「山─北アルプス─」は、創文社から1967年に刊行されました。北アルプスの山岳風景を描いた5作品が収録されています。
この画集には、畦地梅太郎による次の文章が付されています。
 

「山」によせて
 夜の無気味な山の中でも、外気をさえぎる天幕の布一重は、コンクリートにも増して、鉄の堅さに思われて、天幕の中は城郭の中、安堵の気持でわたしはいられる。たまに、無人の山小屋に泊まったりすると、ネズミに荒らされて閉口する。
 何日も天幕で歩いたあと、無人の小屋へたどりつき、泊まったらその晩、ネズミに鼻っ柱をかじられて痛いめにあったことがある。何日も顔など洗わなかったので、鼻の穴に汚物がたまっていたのである。こんなことは、ずっと昔のわたしの止むを得ずやったことである。
 こん日の北アルプスには、お助け小屋的な山小屋があるかないかは知らん。こん日ある山小屋は、下界のありきたりの旅館など顔負けの堅固で豪壮なものばかり、この画集にはその山小屋を、点景的に取り入れてみた。

燕(別題・頂上の小屋

大変人気のある作品です。実は、畦地梅太郎本人は燕岳には、3回ほどしか登ったことがなかったようです。

大天井

飛騨山脈の大天井岳を描いた作品です。絵の中央に描かれている山小屋が、どの小屋なのかは不明です。

常念

常念岳を描いた作品です。山は、少し不思議な形をしていますが、畦地梅太郎がスケッチを基にして山を描くのではなく、心象としての山の姿を描いたことが分かります。

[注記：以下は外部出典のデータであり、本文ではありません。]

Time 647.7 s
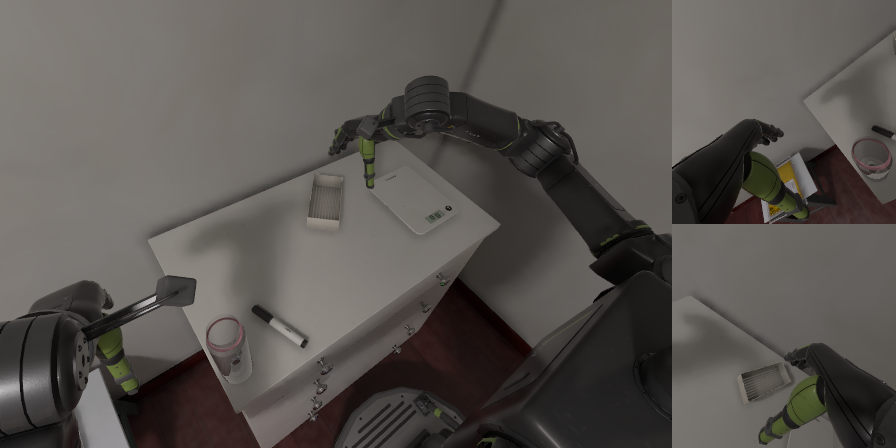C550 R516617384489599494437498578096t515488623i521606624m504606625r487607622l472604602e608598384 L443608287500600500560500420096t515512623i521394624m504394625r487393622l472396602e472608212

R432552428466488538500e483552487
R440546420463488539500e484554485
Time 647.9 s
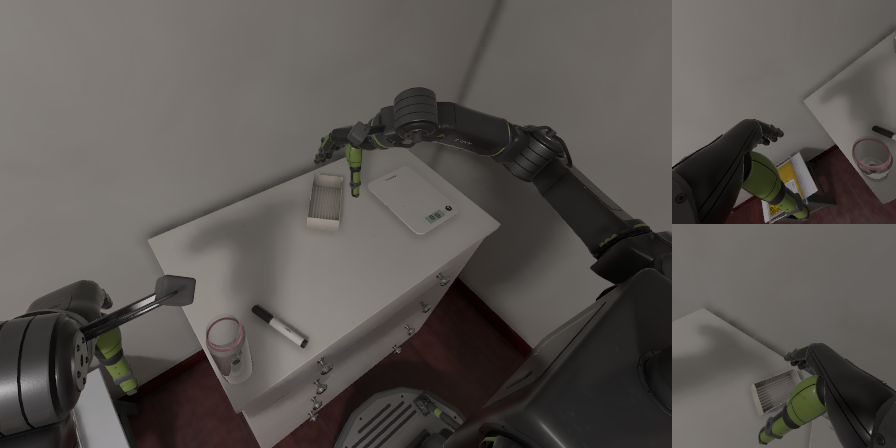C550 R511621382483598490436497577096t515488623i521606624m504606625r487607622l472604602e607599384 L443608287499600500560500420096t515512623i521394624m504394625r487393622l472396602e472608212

槍ヶ岳を描いた作品です。ファンの方には、朝焼けの様子を描いているのではとおっしゃる方がいらっしゃいました。「北アルプス」では、山小屋を描くと述べているものの、この作品にのみ山小屋はありませんが、山を囲むように枠が描かれており、山小屋の窓から見た槍ヶ岳を描いた作品とも考えられます。

涸沢(別題・涸沢の小屋)

「燕」と並んで、大変人気のある作品です。小屋の周りにあるのは、花畑のようにも見えますが、テントを描いているようです。